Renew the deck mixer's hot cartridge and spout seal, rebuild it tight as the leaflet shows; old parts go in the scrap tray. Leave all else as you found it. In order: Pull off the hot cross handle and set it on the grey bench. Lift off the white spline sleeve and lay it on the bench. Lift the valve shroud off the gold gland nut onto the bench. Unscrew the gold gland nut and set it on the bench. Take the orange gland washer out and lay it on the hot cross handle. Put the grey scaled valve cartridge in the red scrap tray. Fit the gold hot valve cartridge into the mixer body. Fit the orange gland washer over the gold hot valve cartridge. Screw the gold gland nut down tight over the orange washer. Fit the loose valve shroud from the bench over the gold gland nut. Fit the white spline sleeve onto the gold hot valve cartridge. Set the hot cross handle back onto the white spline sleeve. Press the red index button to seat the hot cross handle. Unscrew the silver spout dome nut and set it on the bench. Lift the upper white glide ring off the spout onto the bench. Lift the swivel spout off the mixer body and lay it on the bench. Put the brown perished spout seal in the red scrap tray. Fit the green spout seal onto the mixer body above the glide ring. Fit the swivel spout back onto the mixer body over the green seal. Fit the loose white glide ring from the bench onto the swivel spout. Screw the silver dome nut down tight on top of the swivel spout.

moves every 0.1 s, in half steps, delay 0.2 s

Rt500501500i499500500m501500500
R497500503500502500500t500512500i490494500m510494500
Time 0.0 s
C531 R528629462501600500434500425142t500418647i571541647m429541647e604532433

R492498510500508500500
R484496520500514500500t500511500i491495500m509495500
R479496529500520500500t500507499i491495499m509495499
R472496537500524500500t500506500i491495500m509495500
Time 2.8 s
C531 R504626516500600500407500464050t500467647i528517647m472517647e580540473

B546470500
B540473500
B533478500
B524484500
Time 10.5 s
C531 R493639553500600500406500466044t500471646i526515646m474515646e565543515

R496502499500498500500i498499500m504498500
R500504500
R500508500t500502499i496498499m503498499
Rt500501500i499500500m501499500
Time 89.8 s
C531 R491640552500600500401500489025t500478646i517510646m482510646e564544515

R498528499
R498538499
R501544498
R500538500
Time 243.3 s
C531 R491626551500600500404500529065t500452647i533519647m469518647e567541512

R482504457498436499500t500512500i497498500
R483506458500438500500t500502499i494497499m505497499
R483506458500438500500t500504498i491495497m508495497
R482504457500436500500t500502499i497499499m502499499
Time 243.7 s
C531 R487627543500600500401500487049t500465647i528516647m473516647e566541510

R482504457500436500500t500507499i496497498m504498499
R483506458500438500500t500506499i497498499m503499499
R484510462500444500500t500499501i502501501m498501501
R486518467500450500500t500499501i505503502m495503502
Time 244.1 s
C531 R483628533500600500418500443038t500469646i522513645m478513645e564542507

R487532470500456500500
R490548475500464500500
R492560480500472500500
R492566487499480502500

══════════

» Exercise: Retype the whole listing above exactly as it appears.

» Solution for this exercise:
Renew the deck mixer's hot cartridge and spout seal, rebuild it tight as the leaflet shows; old parts go in the scrap tray. Leave all else as you found it. In order: Pull off the hot cross handle and set it on the grey bench. Lift off the white spline sleeve and lay it on the bench. Lift the valve shroud off the gold gland nut onto the bench. Unscrew the gold gland nut and set it on the bench. Take the orange gland washer out and lay it on the hot cross handle. Put the grey scaled valve cartridge in the red scrap tray. Fit the gold hot valve cartridge into the mixer body. Fit the orange gland washer over the gold hot valve cartridge. Screw the gold gland nut down tight over the orange washer. Fit the loose valve shroud from the bench over the gold gland nut. Fit the white spline sleeve onto the gold hot valve cartridge. Set the hot cross handle back onto the white spline sleeve. Press the red index button to seat the hot cross handle. Unscrew the silver spout dome nut and set it on the bench. Lift the upper white glide ring off the spout onto the bench. Lift the swivel spout off the mixer body and lay it on the bench. Put the brown perished spout seal in the red scrap tray. Fit the green spout seal onto the mixer body above the glide ring. Fit the swivel spout back onto the mixer body over the green seal. Fit the loose white glide ring from the bench onto the swivel spout. Screw the silver dome nut down tight on top of the swivel spout.

moves every 0.1 s, in half steps, delay 0.2 s

Rt500501500i499500500m501500500
R497500503500502500500t500512500i490494500m510494500
Time 0.0 s
C531 R528629462501600500434500425142t500418647i571541647m429541647e604532433

R492498510500508500500
R484496520500514500500t500511500i491495500m509495500
R479496529500520500500t500507499i491495499m509495499
R472496537500524500500t500506500i491495500m509495500
Time 2.8 s
C531 R504626516500600500407500464050t500467647i528517647m472517647e580540473

B546470500
B540473500
B533478500
B524484500
Time 10.5 s
C531 R493639553500600500406500466044t500471646i526515646m474515646e565543515

R496502499500498500500i498499500m504498500
R500504500
R500508500t500502499i496498499m503498499
Rt500501500i499500500m501499500
Time 89.8 s
C531 R491640552500600500401500489025t500478646i517510646m482510646e564544515

R498528499
R498538499
R501544498
R500538500
Time 243.3 s
C531 R491626551500600500404500529065t500452647i533519647m469518647e567541512

R482504457498436499500t500512500i497498500
R483506458500438500500t500502499i494497499m505497499
R483506458500438500500t500504498i491495497m508495497
R482504457500436500500t500502499i497499499m502499499
Time 243.7 s
C531 R487627543500600500401500487049t500465647i528516647m473516647e566541510

R482504457500436500500t500507499i496497498m504498499
R483506458500438500500t500506499i497498499m503499499
R484510462500444500500t500499501i502501501m498501501
R486518467500450500500t500499501i505503502m495503502
Time 244.1 s
C531 R483628533500600500418500443038t500469646i522513645m478513645e564542507

R487532470500456500500
R490548475500464500500
R492560480500472500500
R492566487499480502500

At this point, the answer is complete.